Solve rational equations.
Solve literal equations, or formulas, involving rational expressions.

Solving Rational Equations

A rational equation is an equation containing at least one rational expression. Rational expressions typically contain a variable in the denominator. For this reason, we will take care to ensure that the denominator is not 0 by making note of restrictions and checking our solutions.

Solve rational equations by clearing the fractions by multiplying both sides of the equation by the least common denominator (LCD).

Example \(\PageIndex{1}\)

Solve:

\(\frac{5}{x}-\frac{1}{3} = \frac{1}{x}\)

Solution:

We first make a note that \(x≠0\) and then multiply both sides by the LCD, \(3x\):

Check your answer by substituting 12 for x to see if you obtain a true statement.

\(\begin{aligned} \frac{5}{x}-\frac{1}{3} &=\frac{1}{x} \\ \color{black}{\frac{5}{\color{OliveGreen}{12}}}-\frac{1}{3} &=\color{black}{\frac{1}{\color{OliveGreen}{12}}} \\ \frac{5}{12}-\frac{4}{12} &=\frac{1}{12} \\ \frac{1}{12} &=\frac{1}{12}\quad\color{Cerulean}{ \checkmark} \end{aligned}\)

Answer:

The solution is 12.

After multiplying both sides of the previous example by the LCD, we were left with a linear equation to solve. This is not always the case; sometimes we will be left with a quadratic equation.

Example \(\PageIndex{2}\)

Solve:

\(2-\frac{1}{x(x+1)}=\frac{3}{x+1}\)

Solution:

In this example, there are two restrictions, \(x≠0\) and \(x≠−1\). Begin by multiplying both sides by the LCD, \(x(x+1)\).

After distributing and dividing out the common factors, a quadratic equation remains. To solve it, rewrite it in standard form, factor, and then set each factor equal to 0.
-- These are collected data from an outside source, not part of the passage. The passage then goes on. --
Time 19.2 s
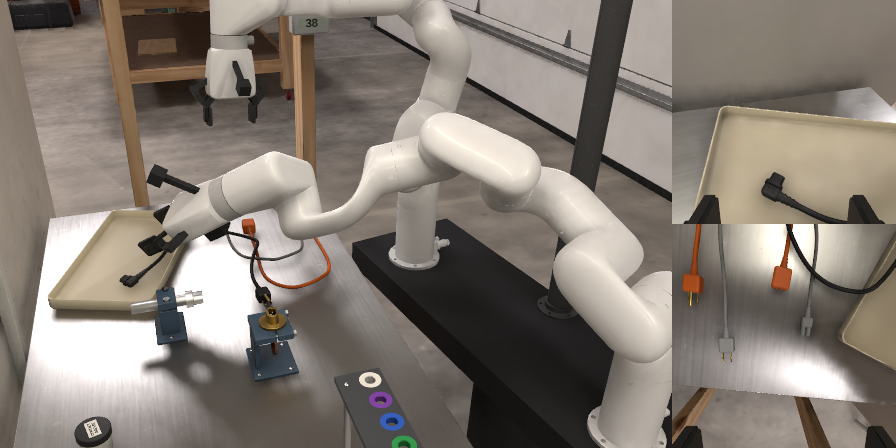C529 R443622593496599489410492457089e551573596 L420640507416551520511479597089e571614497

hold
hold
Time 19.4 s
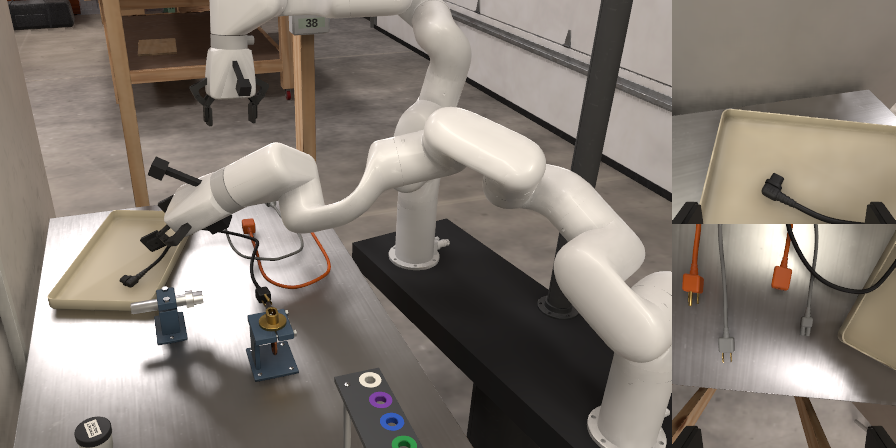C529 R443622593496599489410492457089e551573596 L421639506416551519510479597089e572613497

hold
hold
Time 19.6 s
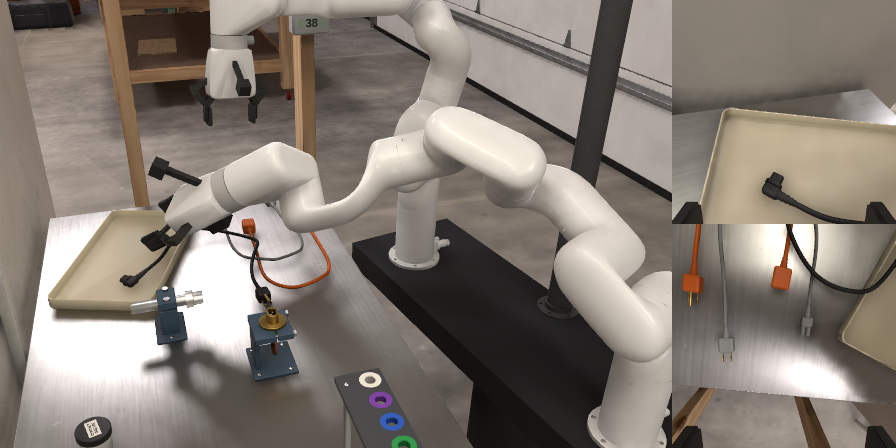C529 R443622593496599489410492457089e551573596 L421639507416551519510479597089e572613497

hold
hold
\(\begin{array}{rlrl}{2 x+1} & {=0} & {\text { or }} & {x-1=0} \\ {2 x} & {=-1} && {x=1} \\ {x} & {=-\frac{1}{2}}\end{array}\)

Check to see if these values solve the original equation.

\(2-\frac{1}{x(x+1)}=\frac{3}{x+1}\)

\(\begin{array}{c|c}{Check\:x=-\frac{1}{2}}&{Check\:x=1}\\{2-\frac{1}{\color{Cerulean}{(-\frac{1}{2})}\color{black}{(\color{Cerulean}{(-\frac{1}{2})}\color{black}{+1)}}}=\frac{3}{\color{Cerulean}{(-\frac{1}{2})}\color{black}{+1}}}&{2-\frac{1}{\color{Cerulean}{1}\color{black}{(\color{Cerulean}{1}\color{black}{+1)}}=}\frac{3}{\color{Cerulean}{1}\color{black}{+1}}}\\{2-\frac{1}{(-\frac{1}{4})}=\frac{3}{\frac{1}{2}}}&{\frac{4}{2}-\frac{1}{2}=\frac{3}{2}}\\{2+1\cdot\frac{4}{1}=3\cdot\frac{2}{1}}&{\frac{3}{2}=\frac{3}{2}}\quad\color{Cerulean}{\checkmark}\\{2+4=6}\\{6=6}\quad\color{Cerulean}{\checkmark} \end{array}\)

Answer:

The solutions are \(-\frac{1}{2}\) and \(1\).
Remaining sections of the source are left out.